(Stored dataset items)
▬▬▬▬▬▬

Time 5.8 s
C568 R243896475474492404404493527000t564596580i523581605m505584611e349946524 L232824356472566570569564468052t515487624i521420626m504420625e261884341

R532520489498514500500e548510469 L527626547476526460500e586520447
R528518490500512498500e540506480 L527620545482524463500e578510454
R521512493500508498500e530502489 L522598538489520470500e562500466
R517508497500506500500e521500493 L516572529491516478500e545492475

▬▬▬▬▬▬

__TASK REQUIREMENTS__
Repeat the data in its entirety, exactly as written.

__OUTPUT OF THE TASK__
Time 5.8 s
C568 R243896475474492404404493527000t564596580i523581605m505584611e349946524 L232824356472566570569564468052t515487624i521420626m504420625e261884341

R532520489498514500500e548510469 L527626547476526460500e586520447
R528518490500512498500e540506480 L527620545482524463500e578510454
R521512493500508498500e530502489 L522598538489520470500e562500466
R517508497500506500500e521500493 L516572529491516478500e545492475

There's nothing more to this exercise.